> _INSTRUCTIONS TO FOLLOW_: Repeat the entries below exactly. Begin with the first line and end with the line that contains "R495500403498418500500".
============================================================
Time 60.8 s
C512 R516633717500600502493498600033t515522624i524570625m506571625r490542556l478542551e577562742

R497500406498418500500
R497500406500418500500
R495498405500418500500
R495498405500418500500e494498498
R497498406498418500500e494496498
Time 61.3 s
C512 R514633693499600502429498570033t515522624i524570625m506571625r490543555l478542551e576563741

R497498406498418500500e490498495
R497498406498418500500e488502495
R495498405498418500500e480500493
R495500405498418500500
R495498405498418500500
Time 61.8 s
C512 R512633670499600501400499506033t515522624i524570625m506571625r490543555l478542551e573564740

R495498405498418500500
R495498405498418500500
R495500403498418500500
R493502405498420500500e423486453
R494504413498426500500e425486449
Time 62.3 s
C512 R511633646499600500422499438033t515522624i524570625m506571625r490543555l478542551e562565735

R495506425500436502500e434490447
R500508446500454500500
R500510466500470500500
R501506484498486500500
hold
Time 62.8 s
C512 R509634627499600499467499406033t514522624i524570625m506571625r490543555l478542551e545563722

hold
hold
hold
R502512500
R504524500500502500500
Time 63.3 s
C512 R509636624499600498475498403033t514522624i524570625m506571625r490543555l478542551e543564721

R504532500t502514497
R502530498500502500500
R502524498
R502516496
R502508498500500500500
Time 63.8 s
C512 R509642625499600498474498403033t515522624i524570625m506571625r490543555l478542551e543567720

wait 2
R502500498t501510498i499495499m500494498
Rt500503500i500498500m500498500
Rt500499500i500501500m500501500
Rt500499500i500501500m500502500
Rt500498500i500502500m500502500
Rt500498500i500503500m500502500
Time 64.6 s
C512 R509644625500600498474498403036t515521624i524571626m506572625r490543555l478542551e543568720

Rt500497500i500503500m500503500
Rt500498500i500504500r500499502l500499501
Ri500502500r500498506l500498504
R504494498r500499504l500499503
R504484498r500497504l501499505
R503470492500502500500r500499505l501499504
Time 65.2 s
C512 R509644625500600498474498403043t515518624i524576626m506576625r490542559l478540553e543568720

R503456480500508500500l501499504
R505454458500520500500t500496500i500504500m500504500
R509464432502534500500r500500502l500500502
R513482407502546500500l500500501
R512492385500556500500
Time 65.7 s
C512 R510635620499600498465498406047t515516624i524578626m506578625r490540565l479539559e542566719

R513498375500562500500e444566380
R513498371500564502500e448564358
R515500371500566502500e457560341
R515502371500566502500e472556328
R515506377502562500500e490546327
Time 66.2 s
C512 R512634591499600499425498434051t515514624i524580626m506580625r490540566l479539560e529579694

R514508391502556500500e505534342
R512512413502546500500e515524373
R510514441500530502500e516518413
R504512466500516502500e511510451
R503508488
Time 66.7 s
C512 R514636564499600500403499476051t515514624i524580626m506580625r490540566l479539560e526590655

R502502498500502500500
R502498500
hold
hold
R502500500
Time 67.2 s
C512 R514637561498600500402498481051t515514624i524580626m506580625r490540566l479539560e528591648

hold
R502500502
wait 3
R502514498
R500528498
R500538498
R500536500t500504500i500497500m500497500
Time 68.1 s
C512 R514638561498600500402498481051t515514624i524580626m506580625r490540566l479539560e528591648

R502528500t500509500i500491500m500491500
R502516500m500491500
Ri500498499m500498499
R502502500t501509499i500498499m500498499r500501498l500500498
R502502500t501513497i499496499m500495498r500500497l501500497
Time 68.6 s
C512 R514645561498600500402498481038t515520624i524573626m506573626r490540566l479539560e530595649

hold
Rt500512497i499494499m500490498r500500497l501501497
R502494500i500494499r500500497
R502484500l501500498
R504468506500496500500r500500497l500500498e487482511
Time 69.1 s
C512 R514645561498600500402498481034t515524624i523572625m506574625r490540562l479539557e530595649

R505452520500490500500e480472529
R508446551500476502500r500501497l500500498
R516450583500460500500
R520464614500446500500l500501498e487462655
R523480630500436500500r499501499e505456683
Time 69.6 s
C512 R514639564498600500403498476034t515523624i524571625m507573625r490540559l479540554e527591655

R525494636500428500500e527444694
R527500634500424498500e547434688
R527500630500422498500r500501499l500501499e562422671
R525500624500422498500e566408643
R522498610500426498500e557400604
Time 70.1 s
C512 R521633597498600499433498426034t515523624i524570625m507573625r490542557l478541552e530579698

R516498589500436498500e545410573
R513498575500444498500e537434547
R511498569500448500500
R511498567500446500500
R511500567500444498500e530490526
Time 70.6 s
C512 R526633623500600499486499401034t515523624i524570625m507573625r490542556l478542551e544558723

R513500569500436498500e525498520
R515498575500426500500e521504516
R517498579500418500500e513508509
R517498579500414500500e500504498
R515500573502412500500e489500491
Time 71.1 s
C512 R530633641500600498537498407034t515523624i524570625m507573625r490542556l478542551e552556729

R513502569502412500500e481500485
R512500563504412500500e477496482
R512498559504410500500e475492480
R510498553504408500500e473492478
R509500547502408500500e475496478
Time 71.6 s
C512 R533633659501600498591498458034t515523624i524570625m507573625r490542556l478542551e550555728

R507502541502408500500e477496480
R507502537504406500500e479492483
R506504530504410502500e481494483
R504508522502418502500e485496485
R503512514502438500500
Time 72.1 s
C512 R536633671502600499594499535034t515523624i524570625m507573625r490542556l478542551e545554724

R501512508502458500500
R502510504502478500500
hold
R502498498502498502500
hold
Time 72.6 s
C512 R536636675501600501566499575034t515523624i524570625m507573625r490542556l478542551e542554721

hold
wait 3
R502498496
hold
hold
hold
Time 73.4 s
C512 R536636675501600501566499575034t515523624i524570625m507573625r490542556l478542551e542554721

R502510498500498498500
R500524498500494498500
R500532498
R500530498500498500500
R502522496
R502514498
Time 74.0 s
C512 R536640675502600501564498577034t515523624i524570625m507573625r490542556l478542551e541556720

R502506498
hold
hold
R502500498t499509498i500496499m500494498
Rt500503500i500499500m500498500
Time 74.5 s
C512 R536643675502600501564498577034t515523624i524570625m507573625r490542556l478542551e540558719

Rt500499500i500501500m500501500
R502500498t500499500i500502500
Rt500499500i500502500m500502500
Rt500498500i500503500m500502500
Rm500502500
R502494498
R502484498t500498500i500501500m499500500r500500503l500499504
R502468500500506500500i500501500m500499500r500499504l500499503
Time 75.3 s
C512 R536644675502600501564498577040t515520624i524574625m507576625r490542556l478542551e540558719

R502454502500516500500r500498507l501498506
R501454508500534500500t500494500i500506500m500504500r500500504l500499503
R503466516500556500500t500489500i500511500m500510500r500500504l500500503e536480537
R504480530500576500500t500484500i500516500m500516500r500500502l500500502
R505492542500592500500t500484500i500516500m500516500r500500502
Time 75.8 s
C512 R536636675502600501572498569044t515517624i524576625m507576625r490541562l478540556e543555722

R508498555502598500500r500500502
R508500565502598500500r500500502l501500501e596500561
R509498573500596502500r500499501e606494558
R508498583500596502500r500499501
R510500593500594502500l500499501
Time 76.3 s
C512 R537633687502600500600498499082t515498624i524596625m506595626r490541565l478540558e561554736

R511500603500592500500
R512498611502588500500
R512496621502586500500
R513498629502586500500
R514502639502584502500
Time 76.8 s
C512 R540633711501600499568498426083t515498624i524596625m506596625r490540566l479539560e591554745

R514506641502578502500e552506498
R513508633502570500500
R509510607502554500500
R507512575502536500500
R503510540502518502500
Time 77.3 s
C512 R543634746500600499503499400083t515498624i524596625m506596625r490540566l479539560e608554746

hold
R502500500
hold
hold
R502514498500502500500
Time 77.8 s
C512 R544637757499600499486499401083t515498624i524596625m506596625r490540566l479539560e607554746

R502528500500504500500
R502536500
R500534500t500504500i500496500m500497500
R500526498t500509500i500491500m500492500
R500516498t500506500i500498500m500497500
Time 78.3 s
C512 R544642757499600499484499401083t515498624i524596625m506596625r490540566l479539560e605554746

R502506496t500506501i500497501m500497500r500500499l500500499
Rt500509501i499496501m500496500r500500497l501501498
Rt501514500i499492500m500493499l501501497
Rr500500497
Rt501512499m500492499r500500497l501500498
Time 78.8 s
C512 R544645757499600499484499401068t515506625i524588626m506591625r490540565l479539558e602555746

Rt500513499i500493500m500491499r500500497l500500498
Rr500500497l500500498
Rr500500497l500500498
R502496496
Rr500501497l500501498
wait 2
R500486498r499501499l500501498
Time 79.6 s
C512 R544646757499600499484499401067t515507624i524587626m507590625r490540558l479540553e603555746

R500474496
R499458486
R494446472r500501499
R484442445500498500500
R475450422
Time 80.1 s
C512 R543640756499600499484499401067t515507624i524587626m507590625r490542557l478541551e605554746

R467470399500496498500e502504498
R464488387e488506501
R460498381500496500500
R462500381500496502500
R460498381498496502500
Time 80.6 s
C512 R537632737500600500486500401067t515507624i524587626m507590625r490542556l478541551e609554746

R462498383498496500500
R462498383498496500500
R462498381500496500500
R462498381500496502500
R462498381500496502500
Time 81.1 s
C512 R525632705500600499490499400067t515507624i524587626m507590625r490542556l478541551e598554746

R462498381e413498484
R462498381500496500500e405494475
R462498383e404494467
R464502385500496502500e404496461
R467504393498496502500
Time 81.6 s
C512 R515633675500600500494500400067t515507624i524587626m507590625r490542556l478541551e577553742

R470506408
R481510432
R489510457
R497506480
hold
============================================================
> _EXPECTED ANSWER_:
Time 60.8 s
C512 R516633717500600502493498600033t515522624i524570625m506571625r490542556l478542551e577562742

R497500406498418500500
R497500406500418500500
R495498405500418500500
R495498405500418500500e494498498
R497498406498418500500e494496498
Time 61.3 s
C512 R514633693499600502429498570033t515522624i524570625m506571625r490543555l478542551e576563741

R497498406498418500500e490498495
R497498406498418500500e488502495
R495498405498418500500e480500493
R495500405498418500500
R495498405498418500500
Time 61.8 s
C512 R512633670499600501400499506033t515522624i524570625m506571625r490543555l478542551e573564740

R495498405498418500500
R495498405498418500500
R495500403498418500500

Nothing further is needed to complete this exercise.